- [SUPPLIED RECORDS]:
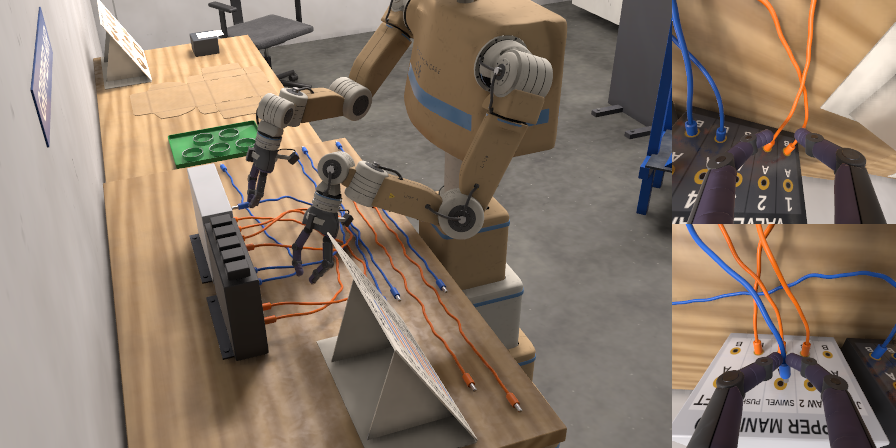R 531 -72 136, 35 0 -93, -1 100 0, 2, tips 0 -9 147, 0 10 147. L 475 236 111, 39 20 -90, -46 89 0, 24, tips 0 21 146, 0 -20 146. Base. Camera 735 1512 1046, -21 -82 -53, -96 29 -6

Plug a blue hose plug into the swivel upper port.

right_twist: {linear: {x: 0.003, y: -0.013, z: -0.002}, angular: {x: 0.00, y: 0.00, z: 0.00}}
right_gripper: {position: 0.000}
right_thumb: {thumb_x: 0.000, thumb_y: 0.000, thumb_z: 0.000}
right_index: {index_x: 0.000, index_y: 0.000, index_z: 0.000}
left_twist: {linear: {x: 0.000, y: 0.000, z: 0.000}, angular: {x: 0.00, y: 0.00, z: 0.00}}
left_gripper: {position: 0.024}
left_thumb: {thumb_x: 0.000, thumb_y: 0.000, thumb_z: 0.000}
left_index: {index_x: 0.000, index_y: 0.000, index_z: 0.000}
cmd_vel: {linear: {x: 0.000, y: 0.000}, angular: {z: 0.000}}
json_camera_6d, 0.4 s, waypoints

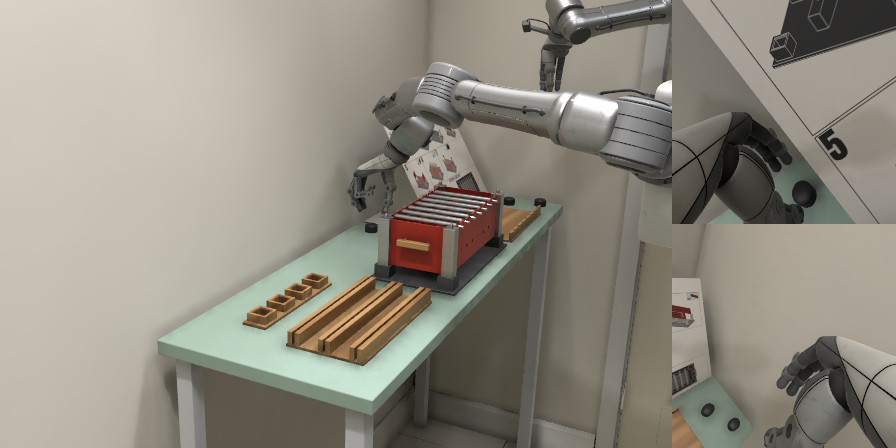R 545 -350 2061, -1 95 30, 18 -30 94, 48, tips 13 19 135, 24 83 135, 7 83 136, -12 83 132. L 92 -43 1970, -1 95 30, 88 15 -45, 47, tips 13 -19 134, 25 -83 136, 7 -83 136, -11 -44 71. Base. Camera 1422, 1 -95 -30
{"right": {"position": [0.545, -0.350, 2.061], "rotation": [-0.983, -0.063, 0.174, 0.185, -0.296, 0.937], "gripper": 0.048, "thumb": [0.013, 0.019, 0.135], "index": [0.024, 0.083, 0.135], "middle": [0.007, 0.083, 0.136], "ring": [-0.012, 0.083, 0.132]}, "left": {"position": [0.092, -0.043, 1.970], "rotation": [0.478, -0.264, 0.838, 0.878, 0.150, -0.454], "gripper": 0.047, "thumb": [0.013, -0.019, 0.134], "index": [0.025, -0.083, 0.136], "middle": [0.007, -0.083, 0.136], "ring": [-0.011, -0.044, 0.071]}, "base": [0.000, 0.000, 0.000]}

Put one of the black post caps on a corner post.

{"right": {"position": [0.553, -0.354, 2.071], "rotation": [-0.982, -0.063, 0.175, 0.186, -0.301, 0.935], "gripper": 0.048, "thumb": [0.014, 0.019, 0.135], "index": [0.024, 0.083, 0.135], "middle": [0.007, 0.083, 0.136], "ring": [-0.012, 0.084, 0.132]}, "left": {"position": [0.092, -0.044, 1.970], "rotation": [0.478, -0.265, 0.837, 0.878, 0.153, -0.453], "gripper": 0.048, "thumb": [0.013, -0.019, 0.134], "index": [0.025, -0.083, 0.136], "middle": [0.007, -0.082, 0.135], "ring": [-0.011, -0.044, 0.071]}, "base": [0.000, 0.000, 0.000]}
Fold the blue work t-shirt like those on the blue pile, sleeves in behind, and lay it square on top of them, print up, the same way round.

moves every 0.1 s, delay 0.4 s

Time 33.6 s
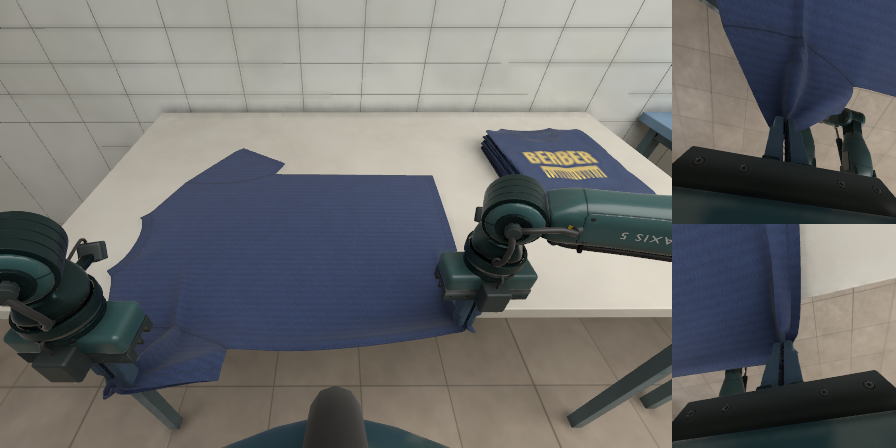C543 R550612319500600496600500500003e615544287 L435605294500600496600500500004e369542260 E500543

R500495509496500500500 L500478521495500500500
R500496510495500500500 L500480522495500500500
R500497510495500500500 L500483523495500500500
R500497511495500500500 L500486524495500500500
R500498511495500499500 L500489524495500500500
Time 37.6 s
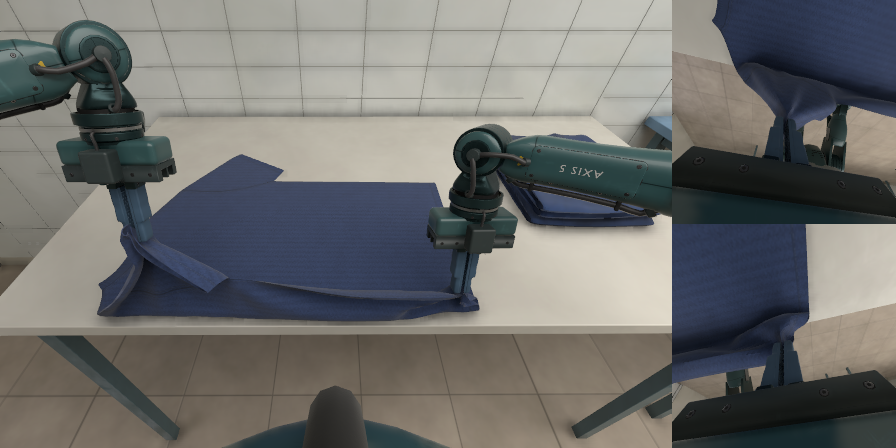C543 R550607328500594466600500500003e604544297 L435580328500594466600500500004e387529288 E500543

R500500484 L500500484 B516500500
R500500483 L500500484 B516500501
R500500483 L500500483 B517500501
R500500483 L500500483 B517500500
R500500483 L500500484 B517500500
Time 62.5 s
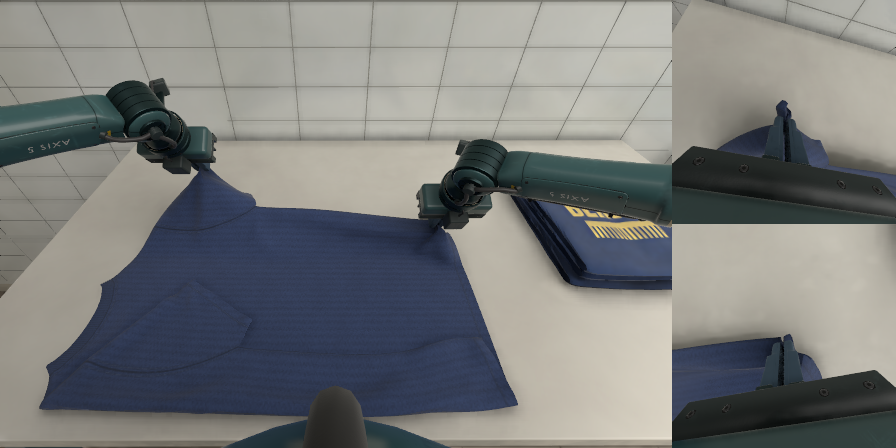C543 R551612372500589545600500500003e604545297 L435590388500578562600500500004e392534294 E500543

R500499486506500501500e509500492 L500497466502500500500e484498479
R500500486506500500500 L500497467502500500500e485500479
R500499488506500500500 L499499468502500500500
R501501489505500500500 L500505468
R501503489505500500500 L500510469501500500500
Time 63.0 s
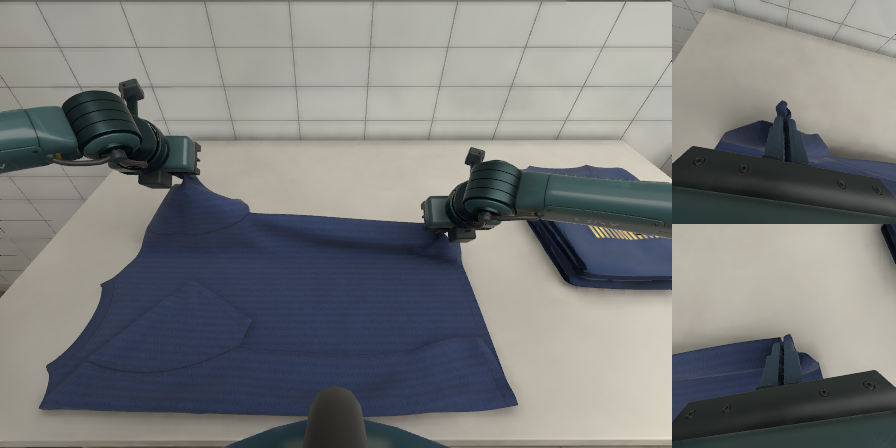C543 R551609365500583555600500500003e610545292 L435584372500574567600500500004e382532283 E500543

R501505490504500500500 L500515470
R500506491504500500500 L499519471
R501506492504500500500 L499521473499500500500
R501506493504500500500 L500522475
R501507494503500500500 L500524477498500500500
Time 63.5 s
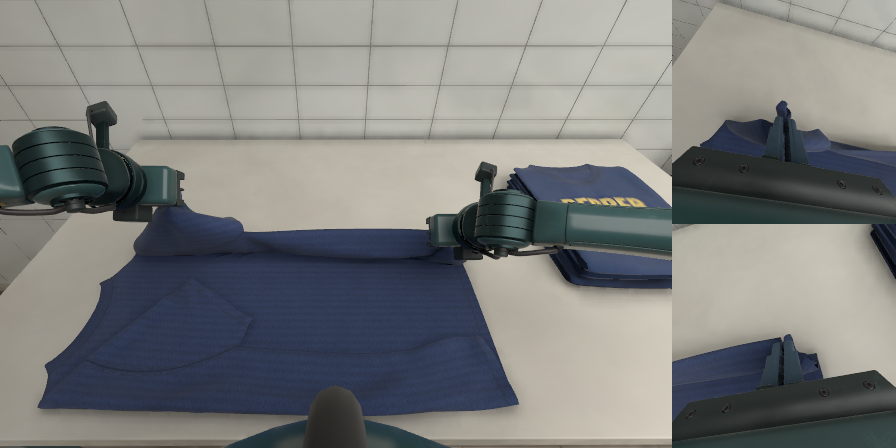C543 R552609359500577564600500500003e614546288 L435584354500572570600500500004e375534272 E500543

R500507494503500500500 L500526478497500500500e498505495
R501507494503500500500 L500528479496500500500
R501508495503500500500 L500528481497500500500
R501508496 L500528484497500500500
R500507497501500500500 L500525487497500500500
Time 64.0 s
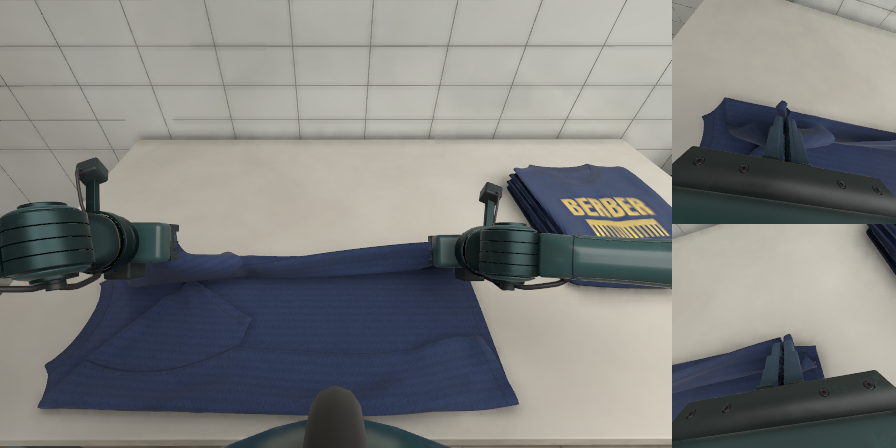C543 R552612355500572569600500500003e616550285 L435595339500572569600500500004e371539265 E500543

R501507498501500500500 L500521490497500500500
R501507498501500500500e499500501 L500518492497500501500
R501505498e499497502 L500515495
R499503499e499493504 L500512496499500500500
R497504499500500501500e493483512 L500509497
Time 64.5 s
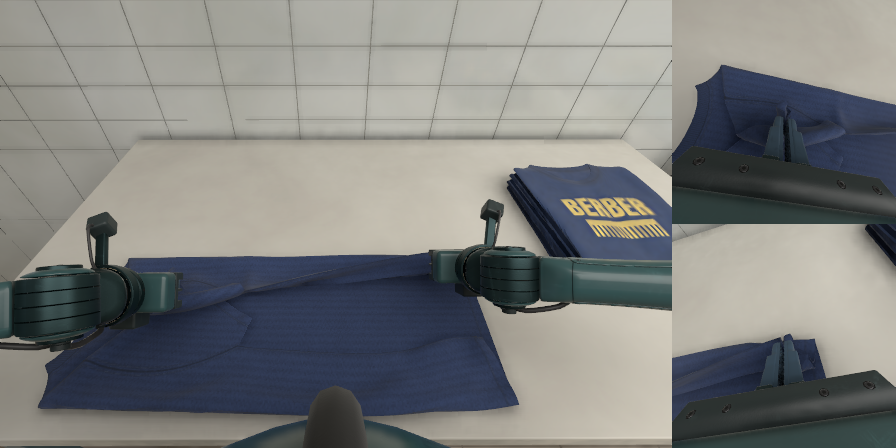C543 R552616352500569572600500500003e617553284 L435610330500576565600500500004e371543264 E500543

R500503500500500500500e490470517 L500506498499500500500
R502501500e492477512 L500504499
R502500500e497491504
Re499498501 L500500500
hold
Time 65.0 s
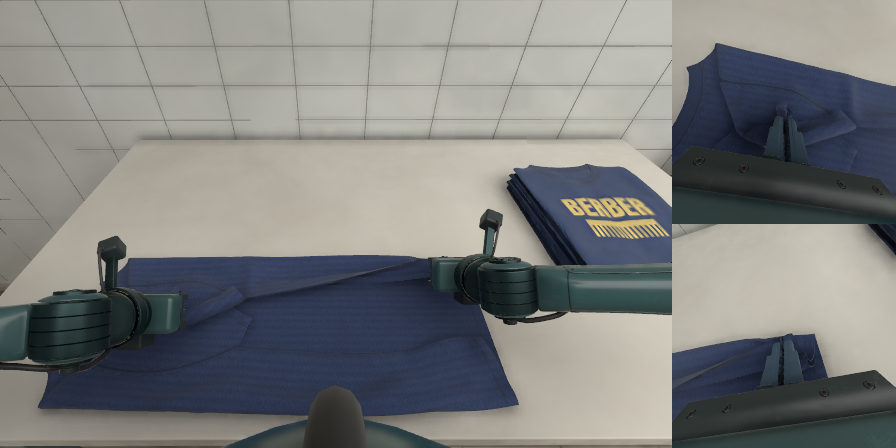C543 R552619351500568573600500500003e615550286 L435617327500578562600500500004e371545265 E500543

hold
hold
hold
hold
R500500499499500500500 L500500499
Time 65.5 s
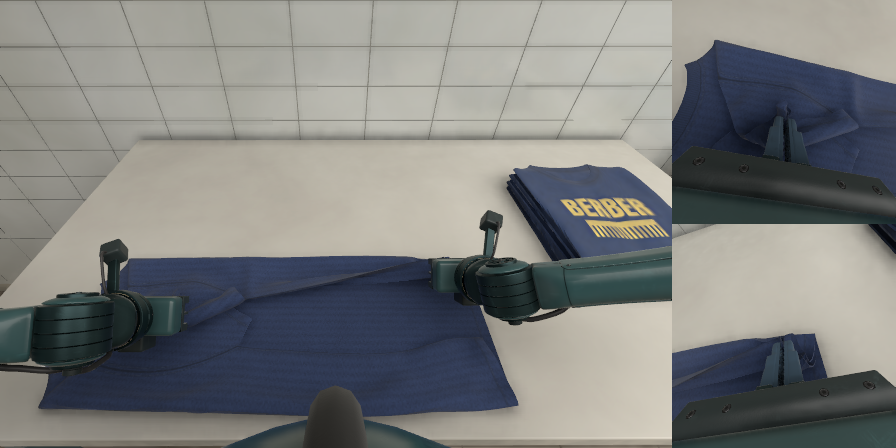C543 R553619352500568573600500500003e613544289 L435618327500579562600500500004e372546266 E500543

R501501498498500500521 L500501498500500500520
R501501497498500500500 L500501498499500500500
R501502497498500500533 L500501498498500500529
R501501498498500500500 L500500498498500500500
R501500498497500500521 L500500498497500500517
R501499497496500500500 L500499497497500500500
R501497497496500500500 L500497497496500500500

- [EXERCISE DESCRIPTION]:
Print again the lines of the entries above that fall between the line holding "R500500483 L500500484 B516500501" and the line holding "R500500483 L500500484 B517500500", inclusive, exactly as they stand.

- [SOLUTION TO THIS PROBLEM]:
R500500483 L500500484 B516500501
R500500483 L500500483 B517500501
R500500483 L500500483 B517500500
R500500483 L500500484 B517500500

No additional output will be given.